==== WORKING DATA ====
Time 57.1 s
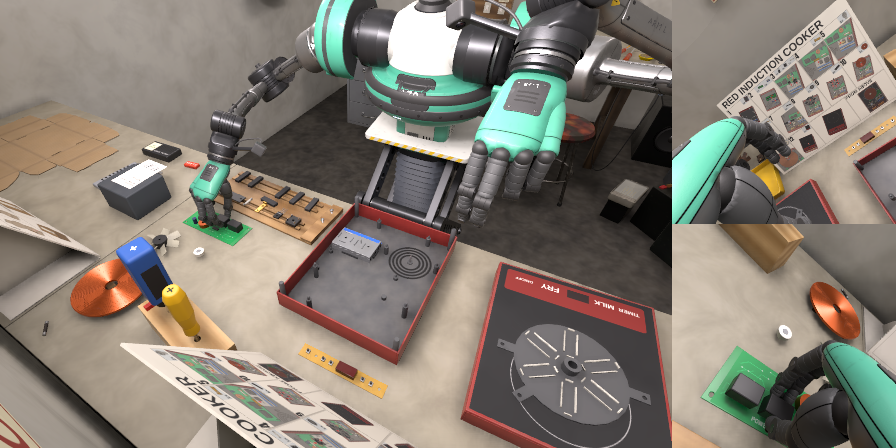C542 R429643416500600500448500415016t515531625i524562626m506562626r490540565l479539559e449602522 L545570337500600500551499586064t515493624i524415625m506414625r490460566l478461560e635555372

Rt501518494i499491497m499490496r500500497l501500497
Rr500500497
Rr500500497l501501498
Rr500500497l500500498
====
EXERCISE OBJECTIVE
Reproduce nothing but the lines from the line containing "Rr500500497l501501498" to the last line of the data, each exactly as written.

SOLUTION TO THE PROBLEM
Rr500500497l501501498
Rr500500497l500500498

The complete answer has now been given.